The interdisciplinary, intergenerational two-day conference took place on the 14th and 15th of September and was hosted by the Blum Center for Developing Economies and the Department of City and Regional Planning. In two panels on Friday and one panel on Saturday morning, 12 academics from different disciplines, each with a unique set of experiences and opinions, worked on expanding the definition of poverty scholarship. The discussion was built around three major themes: new paradigms of the welfare state, the ethics of encounter and geographies of penality and risk.

Working at the intersection of these three themes, Shaw Crane was not afraid to challenge traditional poverty scholarship and the scholars who had influenced her throughout her academic and professional career. As an undergraduate at the University of California Berkeley, she was surprised to learn that “experts on poverty” had often learned about poverty in an elite environment, a trend that Shaw Crane felt necessary to change. Instead of staying in the classroom, theory should dare leave academia to enter the field; in essence, theory should “ride the bus,” Shaw Crane suggested, borrowing the metaphor from poet Ruth Forman. Shaw Crane decided to pursue the minor in Global Poverty and Practice (GPP) because it undermined the hierarchy of top-down poverty scholarship.

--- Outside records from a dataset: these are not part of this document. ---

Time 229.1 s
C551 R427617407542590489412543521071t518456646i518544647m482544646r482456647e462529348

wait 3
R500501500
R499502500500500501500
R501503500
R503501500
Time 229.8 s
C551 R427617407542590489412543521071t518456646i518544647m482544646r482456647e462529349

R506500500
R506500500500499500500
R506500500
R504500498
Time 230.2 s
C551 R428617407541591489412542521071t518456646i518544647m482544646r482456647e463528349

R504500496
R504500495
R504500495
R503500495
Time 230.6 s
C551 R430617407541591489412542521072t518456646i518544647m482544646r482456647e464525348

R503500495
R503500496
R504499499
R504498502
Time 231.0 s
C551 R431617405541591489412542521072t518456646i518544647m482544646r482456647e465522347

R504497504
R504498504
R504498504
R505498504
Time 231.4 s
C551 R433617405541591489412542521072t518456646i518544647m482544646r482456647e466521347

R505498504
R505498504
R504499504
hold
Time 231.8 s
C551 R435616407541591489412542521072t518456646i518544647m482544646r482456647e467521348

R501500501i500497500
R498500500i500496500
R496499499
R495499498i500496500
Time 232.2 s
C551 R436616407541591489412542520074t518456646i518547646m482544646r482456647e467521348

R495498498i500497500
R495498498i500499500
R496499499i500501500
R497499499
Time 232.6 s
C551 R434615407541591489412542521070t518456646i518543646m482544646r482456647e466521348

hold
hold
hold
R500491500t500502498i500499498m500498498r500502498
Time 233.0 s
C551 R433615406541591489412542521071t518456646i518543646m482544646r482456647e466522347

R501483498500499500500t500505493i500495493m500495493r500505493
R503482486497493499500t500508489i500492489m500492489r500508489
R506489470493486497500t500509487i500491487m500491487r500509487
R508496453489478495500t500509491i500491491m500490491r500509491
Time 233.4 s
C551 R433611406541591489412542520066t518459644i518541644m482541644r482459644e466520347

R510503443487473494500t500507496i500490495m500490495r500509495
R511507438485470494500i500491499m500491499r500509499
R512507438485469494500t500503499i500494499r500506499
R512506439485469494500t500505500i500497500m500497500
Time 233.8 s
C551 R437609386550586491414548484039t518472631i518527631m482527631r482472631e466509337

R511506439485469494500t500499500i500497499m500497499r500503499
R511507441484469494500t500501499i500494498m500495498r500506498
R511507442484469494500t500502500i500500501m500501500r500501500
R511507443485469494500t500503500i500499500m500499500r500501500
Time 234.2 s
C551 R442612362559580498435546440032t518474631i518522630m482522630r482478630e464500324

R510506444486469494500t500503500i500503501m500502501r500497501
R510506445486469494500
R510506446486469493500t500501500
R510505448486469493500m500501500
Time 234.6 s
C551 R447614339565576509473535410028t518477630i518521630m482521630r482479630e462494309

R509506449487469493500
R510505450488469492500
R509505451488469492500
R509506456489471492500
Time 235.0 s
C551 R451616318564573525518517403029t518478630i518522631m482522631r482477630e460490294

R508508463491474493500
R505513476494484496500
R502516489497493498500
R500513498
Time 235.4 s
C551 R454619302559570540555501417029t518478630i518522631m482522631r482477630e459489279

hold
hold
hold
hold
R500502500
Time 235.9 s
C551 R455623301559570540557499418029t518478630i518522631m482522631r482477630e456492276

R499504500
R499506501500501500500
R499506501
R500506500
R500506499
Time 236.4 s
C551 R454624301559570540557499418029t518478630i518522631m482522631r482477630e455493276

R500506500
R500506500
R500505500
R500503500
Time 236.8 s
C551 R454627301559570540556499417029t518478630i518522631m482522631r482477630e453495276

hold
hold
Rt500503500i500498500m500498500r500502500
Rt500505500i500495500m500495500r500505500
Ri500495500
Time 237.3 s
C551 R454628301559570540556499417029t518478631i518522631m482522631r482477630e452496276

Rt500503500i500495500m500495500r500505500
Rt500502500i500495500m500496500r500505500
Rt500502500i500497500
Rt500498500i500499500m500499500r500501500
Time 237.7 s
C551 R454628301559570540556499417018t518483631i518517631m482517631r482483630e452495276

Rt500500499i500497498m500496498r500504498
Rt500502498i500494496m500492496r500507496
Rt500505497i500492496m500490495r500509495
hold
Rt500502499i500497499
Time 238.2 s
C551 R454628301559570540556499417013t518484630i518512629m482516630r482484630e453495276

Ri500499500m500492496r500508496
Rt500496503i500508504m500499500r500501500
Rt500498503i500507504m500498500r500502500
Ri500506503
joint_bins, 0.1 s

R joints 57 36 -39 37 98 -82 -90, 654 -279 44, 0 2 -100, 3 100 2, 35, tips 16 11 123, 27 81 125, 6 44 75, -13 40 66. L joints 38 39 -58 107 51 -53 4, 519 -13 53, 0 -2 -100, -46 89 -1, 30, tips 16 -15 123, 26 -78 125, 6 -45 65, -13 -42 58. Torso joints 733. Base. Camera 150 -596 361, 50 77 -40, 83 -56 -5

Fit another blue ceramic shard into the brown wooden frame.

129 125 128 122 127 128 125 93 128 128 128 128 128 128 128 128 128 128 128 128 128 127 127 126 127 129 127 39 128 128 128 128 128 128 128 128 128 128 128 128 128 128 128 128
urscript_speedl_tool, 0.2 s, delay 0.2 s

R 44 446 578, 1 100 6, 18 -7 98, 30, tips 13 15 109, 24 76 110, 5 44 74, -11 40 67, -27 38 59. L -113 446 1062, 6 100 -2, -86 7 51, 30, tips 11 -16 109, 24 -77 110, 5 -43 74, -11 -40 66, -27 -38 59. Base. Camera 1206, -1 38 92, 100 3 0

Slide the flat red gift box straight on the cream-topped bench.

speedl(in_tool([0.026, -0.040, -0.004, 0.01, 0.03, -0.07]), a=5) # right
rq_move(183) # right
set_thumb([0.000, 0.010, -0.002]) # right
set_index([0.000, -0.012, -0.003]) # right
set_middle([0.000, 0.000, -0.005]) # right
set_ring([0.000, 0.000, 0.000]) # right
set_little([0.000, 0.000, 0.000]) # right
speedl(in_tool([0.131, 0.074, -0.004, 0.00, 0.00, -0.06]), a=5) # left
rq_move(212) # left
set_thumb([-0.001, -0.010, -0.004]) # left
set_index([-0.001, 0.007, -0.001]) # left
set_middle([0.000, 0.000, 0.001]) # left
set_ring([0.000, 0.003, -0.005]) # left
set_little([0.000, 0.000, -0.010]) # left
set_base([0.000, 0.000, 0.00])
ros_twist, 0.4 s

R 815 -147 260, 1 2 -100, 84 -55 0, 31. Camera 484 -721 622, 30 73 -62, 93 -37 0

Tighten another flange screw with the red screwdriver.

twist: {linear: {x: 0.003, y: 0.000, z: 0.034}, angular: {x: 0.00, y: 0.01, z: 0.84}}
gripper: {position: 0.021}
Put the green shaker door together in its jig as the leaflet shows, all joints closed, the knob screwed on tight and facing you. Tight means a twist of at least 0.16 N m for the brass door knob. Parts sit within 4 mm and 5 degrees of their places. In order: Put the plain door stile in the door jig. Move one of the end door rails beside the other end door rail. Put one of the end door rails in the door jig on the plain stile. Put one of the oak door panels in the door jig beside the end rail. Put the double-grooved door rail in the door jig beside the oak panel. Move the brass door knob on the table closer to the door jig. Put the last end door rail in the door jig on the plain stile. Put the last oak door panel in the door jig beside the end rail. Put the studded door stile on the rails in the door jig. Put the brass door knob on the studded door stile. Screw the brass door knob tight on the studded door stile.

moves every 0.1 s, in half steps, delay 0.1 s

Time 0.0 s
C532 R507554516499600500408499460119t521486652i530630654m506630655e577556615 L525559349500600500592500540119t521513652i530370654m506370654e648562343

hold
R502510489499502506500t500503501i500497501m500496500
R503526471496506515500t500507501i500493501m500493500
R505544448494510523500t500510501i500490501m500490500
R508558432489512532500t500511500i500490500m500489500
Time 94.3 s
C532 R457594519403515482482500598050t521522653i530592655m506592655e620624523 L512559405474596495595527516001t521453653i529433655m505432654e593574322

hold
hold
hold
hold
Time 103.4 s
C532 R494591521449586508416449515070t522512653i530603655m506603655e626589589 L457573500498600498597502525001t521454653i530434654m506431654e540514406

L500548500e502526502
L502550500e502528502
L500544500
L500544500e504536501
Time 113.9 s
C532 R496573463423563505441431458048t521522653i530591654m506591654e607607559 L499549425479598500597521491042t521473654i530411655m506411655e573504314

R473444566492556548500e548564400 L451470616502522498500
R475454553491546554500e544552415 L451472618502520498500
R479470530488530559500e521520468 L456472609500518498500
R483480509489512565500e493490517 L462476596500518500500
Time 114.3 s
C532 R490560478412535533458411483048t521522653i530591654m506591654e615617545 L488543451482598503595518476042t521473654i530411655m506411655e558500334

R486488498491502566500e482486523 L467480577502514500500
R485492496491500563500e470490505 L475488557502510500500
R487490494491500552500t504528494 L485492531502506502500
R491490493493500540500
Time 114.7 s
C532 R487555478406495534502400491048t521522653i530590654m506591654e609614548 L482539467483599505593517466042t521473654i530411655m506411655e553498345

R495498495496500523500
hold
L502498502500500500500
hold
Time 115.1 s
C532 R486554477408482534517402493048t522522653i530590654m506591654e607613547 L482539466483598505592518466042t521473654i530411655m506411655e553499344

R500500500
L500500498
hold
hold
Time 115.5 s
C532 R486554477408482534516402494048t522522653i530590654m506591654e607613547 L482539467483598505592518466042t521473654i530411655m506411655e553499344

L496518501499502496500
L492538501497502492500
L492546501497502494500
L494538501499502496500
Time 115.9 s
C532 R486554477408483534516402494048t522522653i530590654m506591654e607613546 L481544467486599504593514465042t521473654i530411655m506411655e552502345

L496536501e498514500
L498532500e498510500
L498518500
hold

“The minor is a project of dislocation,” Shaw Crane said. “Because it sends undergraduates, me included, into the field to engage in the messy and contradictory and complex work of poverty alleviation and the work of building power with community organizations and government institutions.”

Shaw Crane’s own path since graduating from UC Berkeley can be seen as a testament to this interdisciplinary approach of theory and practice. After receiving the University Medal, an award given to the student with the most outstanding academic record, Shaw Crane researched the impact of the new healthcare system in the lives of families living with HIV in Bogotá, Colombia as a Fulbright fellow. She returned to the Bay Area to work in a community health clinic and organizing project in Oakland, until she joined the Blum Center as a research fellow earlier this year. Together with Professor Ananya Roy, Shaw Crane co-directed the Territories of Poverty conference, a get-together of her “intellectual dream team, an inter-generational, inter-disciplinary wish-list,” as she jokingly referred to the panelists.

According to Shaw Crane, the conference is also a project of dislocation, from studying “the bodies and places and behaviors and choices of the often pathologized poor” to examining and challenging institutions that manage and govern poverty. Poverty then, explained Shaw Crane, is no longer a problem of specific people, “for whom the rest of us can choose to engage with, with benevolence and often tremendous self-importance,” but poverty is a larger process that reflects how capitalism works, how inequality is produced, spatialized and governed and how the middle-class makes and unmakes itself.

In her closing remarks, Shaw Crane brought attention to another inspirational piece within this new paradigm of poverty scholarship that was introduced by Michael Katz, Professor of History at the University of Pennsylvania. Not only do the conference and GPP minor provide specific implementation strategies, but they show that the gap between theory and implementation is filled with power, “very serious and constructive and problematic and complex, but nonetheless, power,” Shaw Crane said.

“That is something I need to write on a Post-It note and carry around with me for the rest of my life!” With these words, she looked into the audience of practicing poverty scholars and poverty scholars to be. Many heads nodded in agreement and numerous hands took the note down, to make sure not to forget.

It is building awareness around the notion of power and possibility—through this conference and the minor—that enables new frontiers in poverty scholarship.